Staff Software Engineer - Databases SRE

📍 Germany
📍 Spain
📍 United Kingdom
📍 Sweden
GBP 104,000-124,800 per year
SENIOR
✅ Remote

Used Tools & Technologies

Not specified

Required Skills & Competences

Go @ 4 Grafana @ 4 Kubernetes @ 7 Linux @ 4 Terraform @ 3 Python @ 4 GCP @ 4 Java @ 4 Hiring @ 4 Leadership @ 7 AWS @ 4 Azure @ 4 Communication @ 7 Helm @ 3 Mentoring @ 7 Networking @ 4 SRE @ 4 Technical Leadership @ 7 Design Patterns @ 4 Observability @ 4

Details

Grafana Labs is hiring a Staff Software Engineer - SRE to support Grafana Cloud’s highest-value customers by increasing the reliability of cloud databases based on Mimir, Loki, Tempo, and Pyroscope. The role is remote and the team provides these databases as a SaaS product from AWS, GCP, and Azure across all regions.

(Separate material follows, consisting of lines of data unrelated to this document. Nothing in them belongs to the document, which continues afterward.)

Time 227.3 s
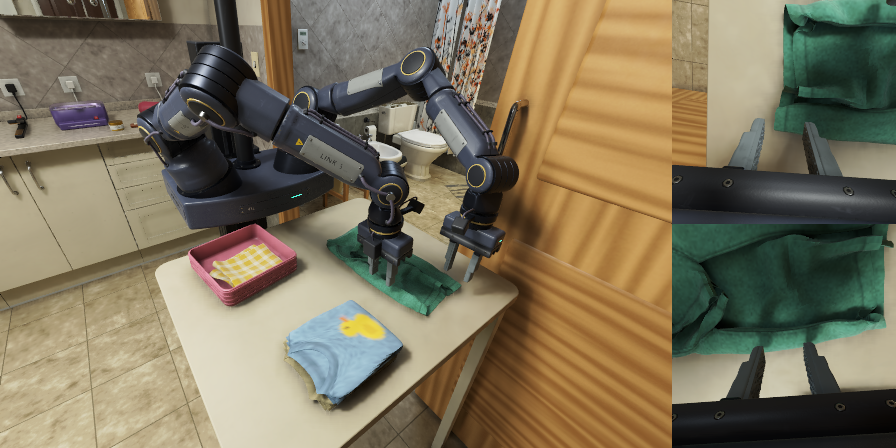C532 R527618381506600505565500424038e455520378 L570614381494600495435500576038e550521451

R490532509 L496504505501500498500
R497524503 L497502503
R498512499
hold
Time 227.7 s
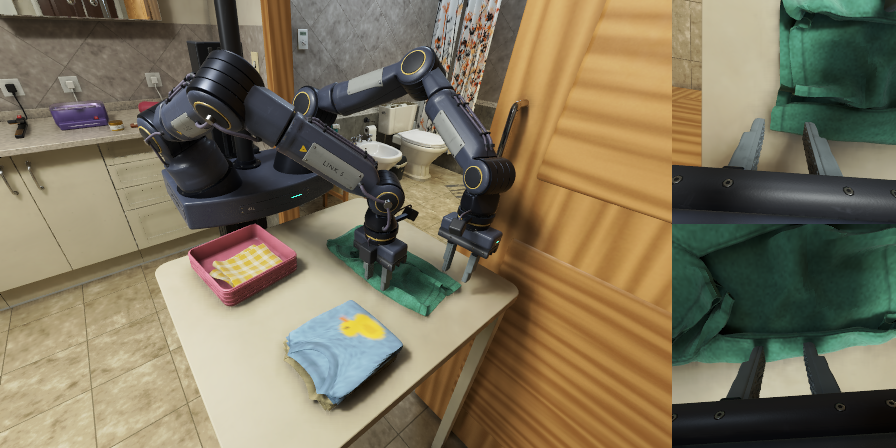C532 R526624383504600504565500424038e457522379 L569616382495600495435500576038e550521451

The SRE team is embedded within the Mimir, Loki, and Tempo squads and focuses on delivering exceptional reliability for high-SLA customers.

Responsibilities

  • Partner closely with product engineering squads using an embedded model.
  • Own production reliability for high-SLA and complex customer environments.
  • Design and implement automation to scale reliability practices and eliminate toil.
  • Ensure customers meet SLO targets, define and evolve per-tenant SLOs and reliability models.
  • Proactively reduce SLO burn to prevent repeat incidents.
  • Serve as a primary escalation point and participate on-call for relevant incidents.
  • Lead customer-impacting incident response and post-incident reviews (PIRs/post-mortems).
  • Contribute to design documents and code reviews, influence feature design for scalability and operability.
  • Improve alert quality and reduce noisy escalations.
  • Teach and communicate SRE best practices to engineering teams.

Requirements

  • 8+ years engineering experience, with 4+ years in SRE/CRE/production engineering (strong preference for formal customer reliability engineering experience).
  • Strong Kubernetes experience in at least one cloud provider (AWS, GCP, or Azure).
  • Familiarity with infrastructure-as-code tooling (Helm, Terraform, Jsonnet, etc.).
  • Strong experience with technical leadership: leading projects, mentoring engineers, and acting as a force-multiplier.
  • Experience operating multi-tenant systems in production and designing/implementing SLOs.
  • Experience with one or more programming languages (examples listed: Go, Python, Java).
  • Knowledge of Linux operating system internals, networking, cloud storage, performance, scaling, and failure modes.
  • Excellent problem-solving and troubleshooting skills and calm, active participation in blame-free incident response.
  • Ability to partner deeply with product engineering teams and work with autonomy.
  • Strong communication skills, intellectual curiosity, transparency, bias for action, and a collaborative mindset.

Day-to-day

  • Regular 1:1s with manager and colleagues.
  • Review and create SLOs; investigate and reduce SLO budget burn through monitoring, automation, self-healing, auto-scaling, etc.
  • Improve observability of customers within their environments.
  • Design and implement solutions for reliability and scalability to meet growing demand.
  • Develop fault-tolerant design patterns and participate in PR reviews and design docs.
  • Participate in incident response including investigation, resolution, PIR, and customer communication via Bridge calls when needed.

Compensation & Benefits

  • UK base compensation range: £103,958 - £124,750 (actual compensation may vary by level, experience, and skillset). Benefits include equity, possible bonus, and other benefits listed on the company careers page.
  • 100% remote company with in-person onboarding; global annual leave policy of 30 days per annum (subject to local legislation).